Mod Team sznib Napisano 8 Lipca 2014 Mod Team Napisano 8 Lipca 2014 To może powinni jeszcze przepuszczać wszystkich włączających się do ruchu z podporządkowanej, pomimo że mają pierwszeństwo i machać z uśmiechem na twarzy do tych co wyprzedzają na żyletkę? Są przepisy i ich trzeba przestrzegać, wtedy będzie wszystko ok, kierowca autobusu ma obowiązek włączyć kierunkowskaz włączając się do ruchu, a rowerzysta ma obowiązek go przepuścić kiedy to zrobi. Bo niby jak ma przewidzieć ile autobus będzie stał na przystanku? Skąd ma wiedzieć że "ruszy za sekundę? Obowiązkowo rowerzyści mają wozić ze sobą kryształową kulę do wróżenia, widać... Trzeba pomyśleć zanim się coś napisze, widać wpływ słoneczka, jak Robert pisał. A jak już tak najeżdżasz na rowerzystów "buraków" to powiem Ci że mój brat jest kierowcą autobusu od wielu lat, kiedy wyjeżdża z przystanku i włącza kierunkowskaz to KAŻDY pojazd ma obowiązek go wpuścić (no może oprócz pojazdów uprzywilejowanych), tymczasem brat mówił ze cyrk z tym jest bo się pchają ludzie samochodami na chama.
robertrobert1 Napisano 8 Lipca 2014 Napisano 8 Lipca 2014 Wróżką nie jestem więc nie bardzo wiem czy za 1 sekundę czy może za 2 kierowca wrzuci kierunkowskaz. Jednak pamietajmy, że wrzucenie kierunkowskazu nie jest jednoznaczne z możliwością wykonania danego manewru. Kierunkowskaz mówi TYLKO o zamiarze wykonania danego manewru. Ze swej strony pragnę cię uspokoić, że jako rozumny użytkownik ruchu drogowego kiedy jadę samochodem to ZAWSZE wpuszczam przed siebie autobus. Tymczasem jako rowerzysta nie jestem tak ślepo uprzejmy zwłaszcza gdy widzę przed sobą korek i wiem, że wpuszczenie autobusy przed siebie nie wiele ułatwi mu drogę a mnie zmusi tylko do zwiększonego lawirowania między samochodami. Dlatego na drodze należy jeżdzić z głową a nie tylko zgodnie z przepisami.

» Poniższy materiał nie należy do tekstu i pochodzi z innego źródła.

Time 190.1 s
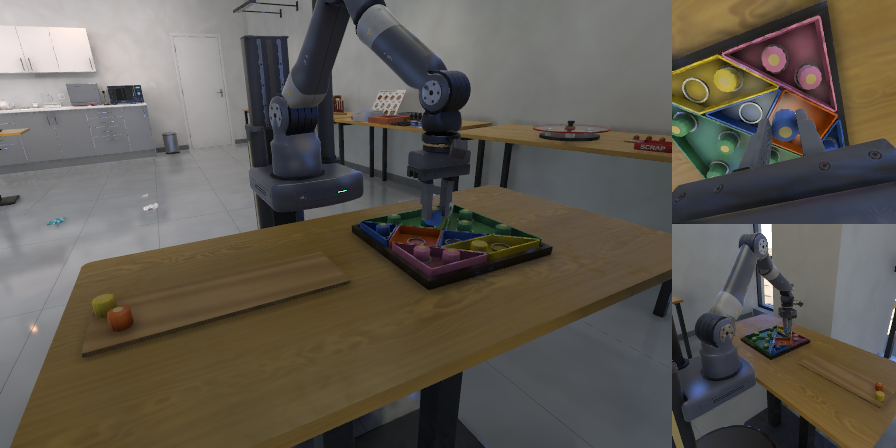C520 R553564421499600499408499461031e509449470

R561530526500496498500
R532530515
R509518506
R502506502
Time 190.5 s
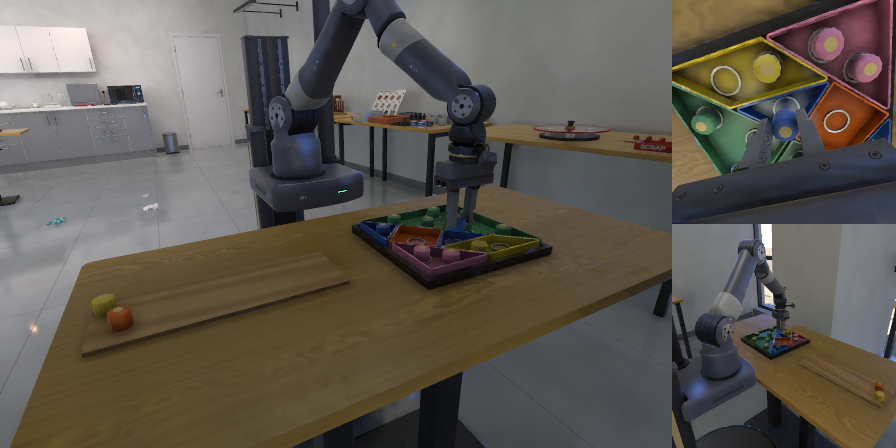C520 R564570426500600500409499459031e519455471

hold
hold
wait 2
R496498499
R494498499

Gość Adam Napisano 8 Lipca 2014 Napisano 8 Lipca 2014 Spokojnie panowie, odpowiedź na pytanie jest już zawarta w pierwszym poście. Moja niepewność była spowodowana tym, że miałem lekki wypadek na rowerze. Otóż zatrzymałem się za autobusem w celu wpuszczenia go na pas ruchu, ponieważ miał włączony lewy kierunkowskaz, lecz kierowca ów autobusu postanowił mnie przepuścić (kiwnął mi, żebym jechał) i zacząłem omijać zatokę bez wcześniejszej sygnalizacji ręką, bo była na tyle szeroka, że nie zmieniałem pasa ruchu, a autobus cały w niej się mieścił. Zostałem "złapany" za kierownicę lusterkiem przez wyprzedzający mnie samochód na wysokości połowy zatoki podczas omijania autobusu i chciałem się tylko upewnić, czy mój manewr był prawidłowy. Na szczęście nic się nie stało i jestem tylko otarty na prawie całej lewej ręce, dobrze że kości są całe. A co do różnicy pomiędzy kierowcami rowerów a samochodów - pan wyprzedzający mnie nawet się nie zatrzymał, więc wiadomo o czym to świadczy Pozdrawiam autor tematu Adam
ezios Napisano 8 Lipca 2014 Napisano 8 Lipca 2014 Niestety ale spora część kierowców autobusów nie dostosowuje się do przepisów ruchu drogowego. Nikt ma obowiązku wpuszczenia autobusu na jezdnie z zatoczki autobusowej. Dziwne prawda? Kodeks drogowy art. 18. mówi "umożliwić". W razie potrzeby zwolnić lub zatrzymać się. A praktyka pokazuje że ruszają, a kierunek w tym samym czasie lub z opóźnieniem. Jak włącza kierunek i widzi cię że zdąży to chwała im za to. Nie mogą "stwarzać zagrożenia" na drodze. Jak jadę 40 km/h i jestem w połowie autobusu a kierowca wyjeżdża pod machę, to jest stwarzanie zagrożenia. I nikt mi inaczej nie wmówi. Zresztą jak ze wszystkim, zależy na jakiego człowieka się trafi.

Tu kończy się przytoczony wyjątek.